Ingest, transform, then validate?
Validate before ingestion, after ingestion, and again after transformation?
Or ingest, transform, publish to production, then check?
Or something similar, or completely different?
We’d love to hear from you: what pattern do you use for data quality checks in your pipelines? Share your approach with us.
As can be seen, there are many different approaches we use across the industry when implementing data quality checks, and we believe none of them is strictly right or wrong. The “best” pattern often depends on the type of quality issue, the use case, data size, platform limitations, SLAs, and many other factors.
What’s common across all of them is this:
We want to be proactive about data quality before it impacts downstream systems and undermines stakeholder trust.
Whether we’re checking for row counts, growth rates, null patterns, schema changes, or something more advanced, the goal is always the same:
Keep bad data out of production.
In this post, we share the patterns we’ve researched and seen used in the field, including how they work, when to use them, and their trade-offs:
WAP (Write–Audit–Publish)
AWAP (Audit–Write–Audit–Publish)
TAP (Transform–Audit–Publish)
Signal Table Pattern
These patterns reflect how modern data engineering teams protect production data, balance cost vs. safety, and design pipelines that scale. Let’s explore how each one works and when it makes sense to use it.
Note: This post is part of our data quality mini-series2, covering what data quality is, its impact on AI, key dimensions, how to build a data quality framework, and more
WAP (Write–Audit–Publish)
The idea behind WAP actually comes from classic software engineering. Before shipping code to production, we deploy it to staging, run tests, validate behaviour, and only then publish it. WAP applies the exact same principle to data: we load new data into a safe, temporary area, check whether it’s valid, and only then make it available to production.
But this raises an interesting question: didn’t we already have a similar concept or idea when designing the data warehouse? We believe Kimball (and Inmon before him) described a staging area as an intermediate step in the data warehouse pipeline. Raw or semi-processed data is first landed in staging, then cleaned, validated, and transformed before being loaded into the warehouse’s dimensional model. So in a sense, data engineering often has a staging step.
What’s different today is the intent. In the modern definition, staging is not just an ETL convenience; it becomes an explicit environment boundary that protects production from bad data. WAP formalises this safety layer.

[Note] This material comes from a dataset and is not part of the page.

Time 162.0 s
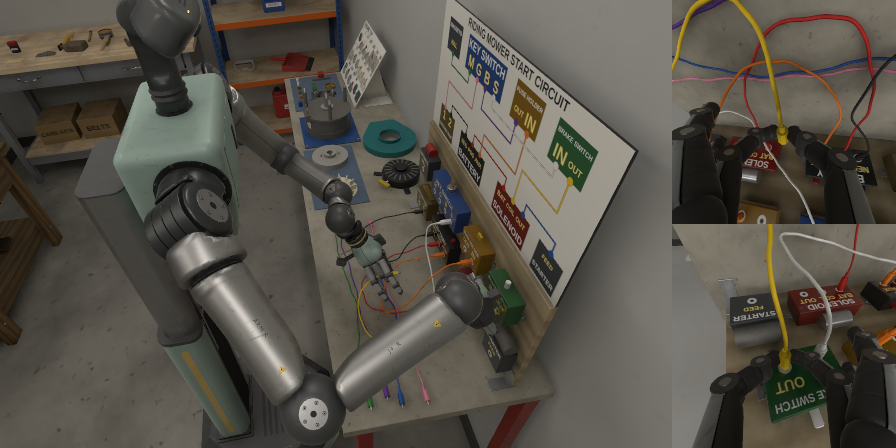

The pattern was popularised by Michelle Ufford at the 2017 DataWorks Summit. She framed the core problem clearly: changing data pipelines can accidentally push bad data into production, breaking dashboards, machine-learning models, and downstream systems. The solution is to introduce a controlled gate where new data is written to a temporary location, audited with quality checks, and only promoted to production if it passes. If it fails, it’s quarantined for review instead of corrupting production.
The name describes the flow:
Write: write new data into a staging or temporary area
Audit: run quality checks and validation rules
Publish: promote the data to production only if it passes
In this post, An Engineering Guide to Data Quality – A Data Contract Perspective (Part 2)3, Ananth Packkildurai explains two implementation patterns for the WAP approach:
1. Two-Phase WAP
This is the classic approach. It requires two physical copies of the table:
Write: write new data to a staging table.
Audit: validate the staged data.
Publish: if valid, copy it into the production table.
After publishing, staging is cleared out. This approach works with any system but involves extra storage and copying.
2. One-Phase WAP (Zero-Copy WAP)
Modern lakehouse table formats allow WAP without copying data.
Technologies like:
Apache Iceberg
Apache Hudi
support transactional branching or hidden snapshots. Iceberg, for instance, enables WAP simply through table properties like:
write.wap.enabledwap.id
Here, the Write and Audit phases occur on an isolated snapshot or branch, and the Publish step is just a metadata commit, no deep copy required.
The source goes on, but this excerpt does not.